Risperidone occupies the serotonin, 5HT2A receptor with high affinity in animal ex vivo binding studies and in human in vitro affinity studies (Leysen et al, 1993). Its dopamine, DA2 affinity is high as well, but 20 times less than the 5HT2 affinity. The rest of risperidone affinities include low but measurable occupancy at the D3, D4, H1, α1, and the α2 receptors. In animals, risperidone blocks serotonin- as well as dopamine (DA)-mediated pharmacologic effects in vitro and in vivo. In the human at a 6 mg/day dose, risperidone occupies 78–88% of 5TH2A receptors and 75–80% of DA2 receptors (Farde et al, 1988). Again, in humans using 2, 4, and 6 mg, there is a linear dose occupancy of the DA2 receptors of 66, 73, and 79%, respectively (Kapur et al, 1995). Whereas, DA2 receptor occupancy was not measured in these animals (Kapur et al, 2003), the dosing was designed to have the 24 h plasma levels match clinical therapeutic levels at low and high doses, with drug delivered continuously. Risperidone shows an ‘atypical’ antipsychotic profile in that it increases fos-like immediate early gene activity in the ventral, but not in the dorsal striatum in rat (Robertson et al, 1994). This potent antiserotonin action of risperidone is often invoked to explain its reduced motor side effect profile in light of its relatively high DA receptor occupancy (Leysen et al, 1994). Whether this may also influence the development of TD is a matter of speculation.

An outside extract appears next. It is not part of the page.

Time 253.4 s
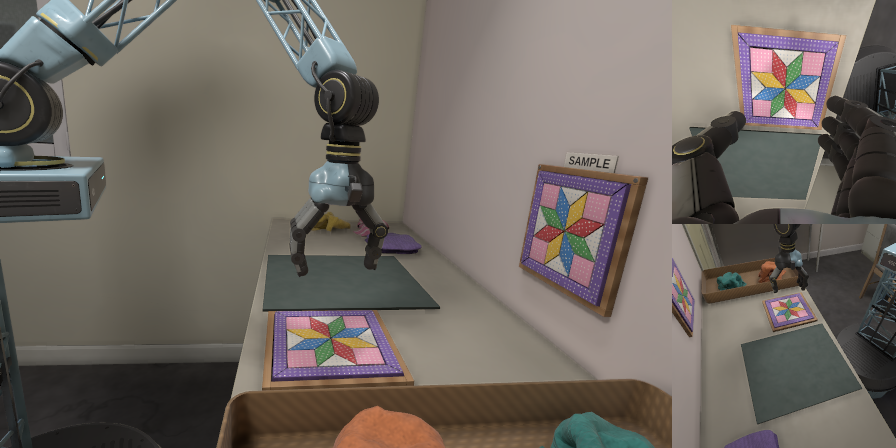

Risperidone is now widely used for the treatment of psychosis in schizophrenia and in other psychotic disorders with considerable success, especially in the elderly (Correll et al, 2004; Jeste et al, 1999). Clinical descriptions suggest that symptom reduction is broader than with first-generation compounds, extending to cognitive and affective areas and is clearly ‘atypical’ with respect to motor side effects particularly in the lower dose range. Naturalistic physician ‘usage’ studies in psychosis show that psychiatrists tend to prescribe risperidone in a biphasic fashion, with one dose peak in the low dose range of 2–4 mg/day and the other in the high 8–12 mg/day range(Conley and Mahmoud, 2001). Risperidone is often combined with other active antipsychotic compounds into a treatment ‘cocktail,’ but this is done without a solid theoretical rationale and no predictions about ultimate TD liability. Use in the elderly is typically at low doses. These data suggest that the low dose use of risperidone may not be associated with elevated TD liability. Further clinical observations are needed to test this conclusion.